Everyone has their share of good and bad days. Life is filled with many ups and downs. Some days may be so bad that we have trouble doing what we need or want to, or we might not feel like doing anything at all. This could bedepression.
People who have limb loss or other traumas are considered at risk for depression. So are those with diabetes or other chronic conditions. People with both limb loss and diabetes are even more likely to have depression. Depression and poor health form a vicious cycle. For instance, a person with depression may not eat right, take medication correctly, or follow medical advice. This can lead to poor health. As the person’s health gets worse, so does the depression.
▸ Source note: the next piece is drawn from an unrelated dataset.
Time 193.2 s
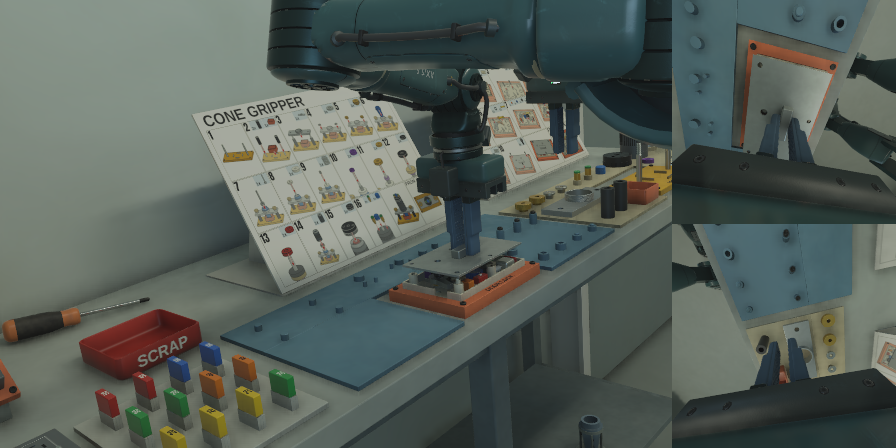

Depression can affect a person’s mood (feelings), mind (thoughts) and actions. Depression can also affect how the body functions and even relationships with others. Here are some symptoms of depression:
- Sad feelings that last more than two weeks
- Loss of interest in things you usually enjoy
- Changes in appetite: wanting to eat a lot more or much less
- Changes in weight: gaining or losing noticeable body weight
- Trouble sleeping: either sleeping too little or too much
- Restless feelings: like you always have to be doing something
- Little or no energy
- Feelings of being guilty or worthless
- Trouble thinking or paying attention
- Frequent thoughts or death or suicide
Depression affects men, women, and children of all ages and backgrounds. Men and women often cope with depression in different ways. For instance, women may become withdrawn and avoid people. They may also gain or lose a lot of weight. For help, women may look to their friends and family. Men may say they feel tired or grouchy, not depressed. To cope, men may drink, use drugs, work too much, or engage in reckless behaviour such as driving cars too fast. Children react to depression differently to adults. Family related stress can exacerbate depression in children.
People with a lot of stress or problems such as losing jobs or getting divorced, may have depression. People with poor health are also at risk for depression. The good news is that depression can be treated. Here are some things you can do:
- Make an appointment for a medical examination. Talk with your doctor about any symptoms of depression. Your doctor can check whether these are due to physical illness, medication or depression.
- Ask for a referral to a mental health professional. He or she can talk with you about treatment options such as therapy and antidepressant medication.
- Stay active. Make an effort to do activities you enjoy, such as walking, yoga or other types of light exercise.
- Be with others. Try not to always be alone. Many people with depression find it helpful to join a support group (either in person or online). This is a way to talk with others who are dealing with problems like yours. Ask your doctor or mental health professional about support groups that are right for you.
- Be patient. Do not expect too much from yourself right away. It takes a while to feel better after depression. The good news is that millions of people with depression feel better each day.
While it is normal to feel sadness as part of the grieving process, serious depression should be treated. It may be hard to separate grief and depression, but the chart below will help you.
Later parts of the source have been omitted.